Staff Accounting Bulletin ("SAB") 105, "Loan Commitments Accounted for as Derivative Instruments"

During the first quarter of 2004, the Securities and Exchange Commission (“SEC”) issued Staff Accounting Bulletin 105, “Loan Commitments Accounted for as Derivative Instruments”. This SAB addresses the accounting for loan commitments entered into after March 31, 2004, and certain disclosure requirements relevant in the context of mortgage banking activities. The effects of SAB 105 are not material to the Company’s operations or financial position.

Emerging Issues Task Force ("EITF") Issue 03-1, "Meaning of Other Than Temporary Impairment"

In March 2004, the Emerging Issues Task Force reached a consensus on Issue 03-1, “Meaning of Other Than Temporary Impairment” (Issue 03-1). The Task Force reached a consensus on an other-than-temporary impairment model for debt and equity securities accounted for under Statement of Financial Accounting Standards No. 115, “Accounting for Certain Investments in Debt and Equity Securities” and cost method investments. The basic model developed by the Task Force in evaluating whether an investment within the scope of Issue 03-1 is other-than-temporarily impaired is as follows: Step 1: Determine whether the investment is impaired. An investment is impaired if its fair value is less than its cost. Step 2: Evaluate whether the impairment is other-than-temporary. Step 3: If the impairment is other-than-temporary, recognize an impairment loss equal to the difference between the investment’s cost and its fair value. The three-step model used to determine other-than-temporary impairments shall be applied prospectively to all current and future investments in interim or annual reporting periods beginning after June 15, 2004. The Company does not anticipate that the adoption of Issue 03-1 will have a material impact on its financial condition or results of operations.

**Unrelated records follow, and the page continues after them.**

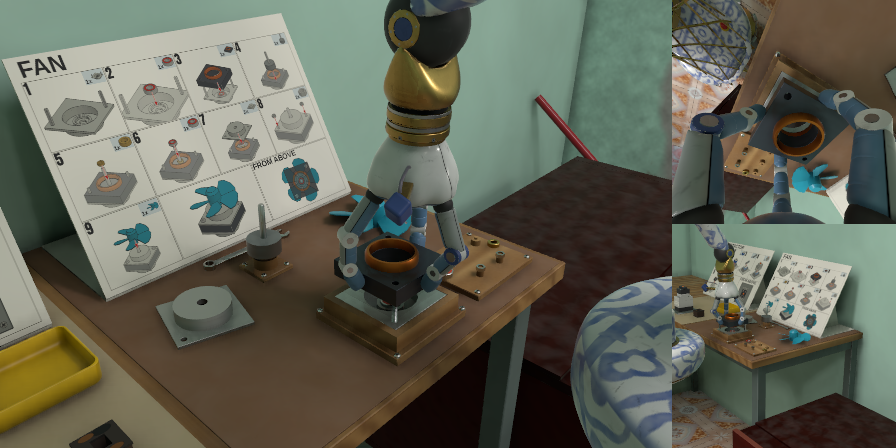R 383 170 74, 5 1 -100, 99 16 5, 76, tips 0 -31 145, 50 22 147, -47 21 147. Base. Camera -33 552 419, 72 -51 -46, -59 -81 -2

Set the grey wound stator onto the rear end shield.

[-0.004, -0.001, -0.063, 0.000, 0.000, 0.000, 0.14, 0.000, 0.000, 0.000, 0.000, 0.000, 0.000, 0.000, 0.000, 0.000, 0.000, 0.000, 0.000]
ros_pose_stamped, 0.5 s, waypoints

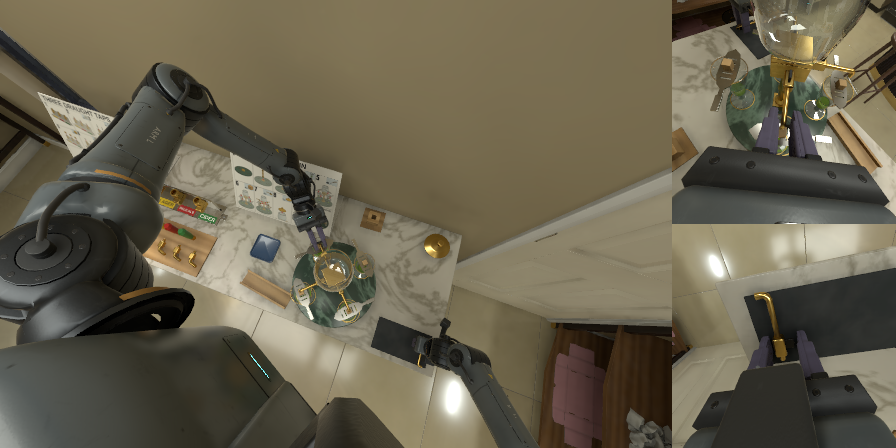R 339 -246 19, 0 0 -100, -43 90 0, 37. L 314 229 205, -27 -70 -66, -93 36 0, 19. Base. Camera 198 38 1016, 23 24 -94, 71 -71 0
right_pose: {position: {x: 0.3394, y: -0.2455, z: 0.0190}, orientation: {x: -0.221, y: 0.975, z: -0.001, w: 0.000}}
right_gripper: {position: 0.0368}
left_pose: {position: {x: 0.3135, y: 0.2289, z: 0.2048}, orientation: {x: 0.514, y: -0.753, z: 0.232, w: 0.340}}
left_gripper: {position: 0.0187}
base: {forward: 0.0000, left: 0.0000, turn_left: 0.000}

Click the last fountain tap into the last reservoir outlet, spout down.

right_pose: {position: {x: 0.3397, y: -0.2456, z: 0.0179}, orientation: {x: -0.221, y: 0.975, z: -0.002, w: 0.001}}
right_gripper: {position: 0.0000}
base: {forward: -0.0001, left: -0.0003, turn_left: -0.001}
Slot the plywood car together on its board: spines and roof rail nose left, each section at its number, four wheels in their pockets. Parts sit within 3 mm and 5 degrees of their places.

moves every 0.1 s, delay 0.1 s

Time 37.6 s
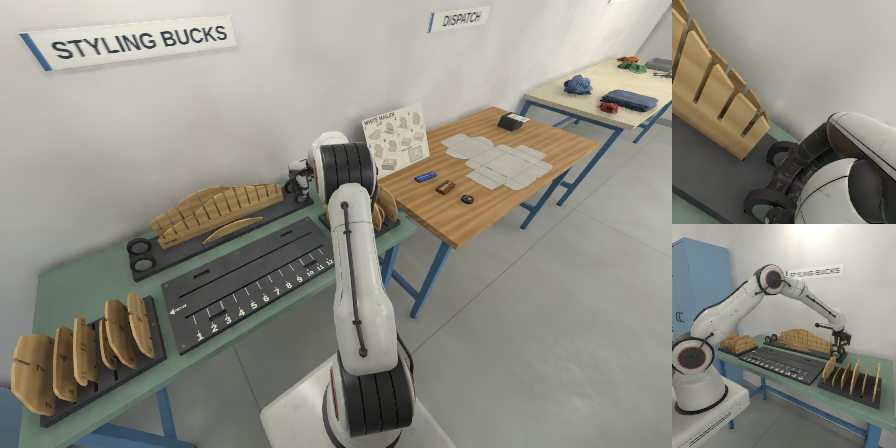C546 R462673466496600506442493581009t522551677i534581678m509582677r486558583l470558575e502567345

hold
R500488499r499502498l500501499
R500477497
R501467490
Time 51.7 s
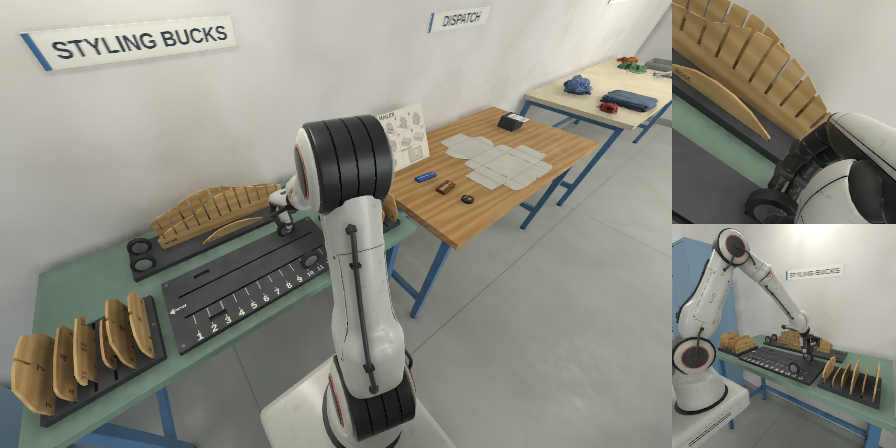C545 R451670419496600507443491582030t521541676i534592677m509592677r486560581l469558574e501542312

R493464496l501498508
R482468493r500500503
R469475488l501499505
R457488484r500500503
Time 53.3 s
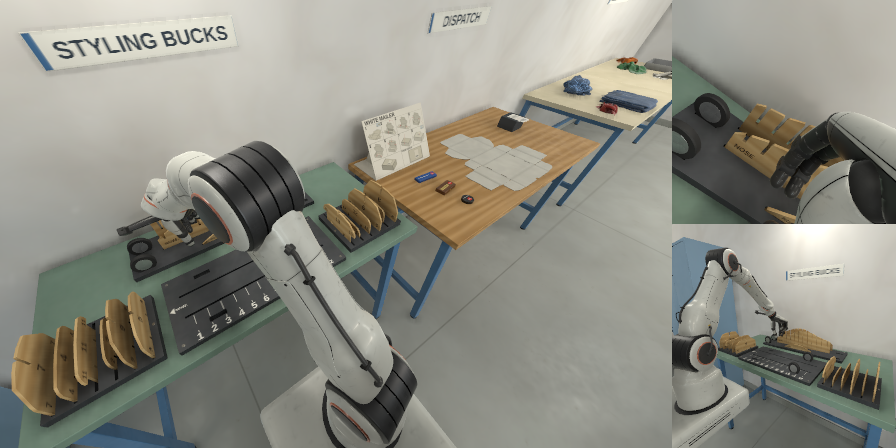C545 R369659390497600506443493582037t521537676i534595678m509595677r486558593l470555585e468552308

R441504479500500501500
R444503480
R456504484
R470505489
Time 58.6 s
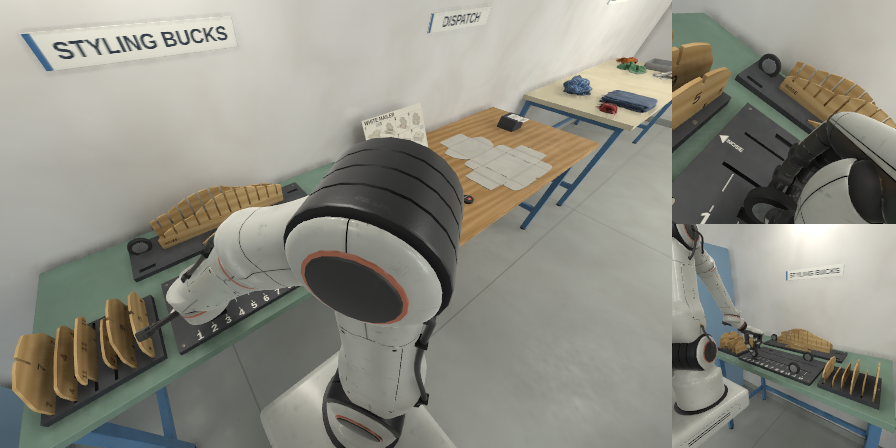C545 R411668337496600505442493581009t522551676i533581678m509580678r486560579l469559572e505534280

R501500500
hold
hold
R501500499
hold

Forward Looking Information

Congress passed the Private Securities Litigation Act of 1995 in an effort to encourage corporations to provide information about a company’s anticipated future financial performance. This Act provides a safe harbor for such disclosures that protects the companies from unwarranted litigation if the actual results are different from management expectations. This report contains forward-looking statements and reflects management’s current views and estimates of future economic circumstances, industry conditions, company performance and financial results. These forward-looking statements are subject to a number of factors and uncertainties that could cause the Company’s actual results and experience to differ from the anticipated results and expectations expressed in such forward-looking statements.

ITEM 3. QUANTITATIVE AND QUALITATIVE DISCLOSURES ABOUT MARKET RISK

The Company’s net earnings are dependent, in part, on its net interest income. Net interest income is susceptible to interest rate risk to the degree that interest-bearing liabilities mature or reprice on a different basis than interest-earning assets. When interest-bearing liabilities mature or reprice more quickly than interest-earning assets in a given period, a significant increase in market rates of interest could adversely affect net interest income. Similarly, when interest-earning assets mature or reprice more quickly than interest-bearing liabilities, falling interest rates could result in a decrease in net interest income.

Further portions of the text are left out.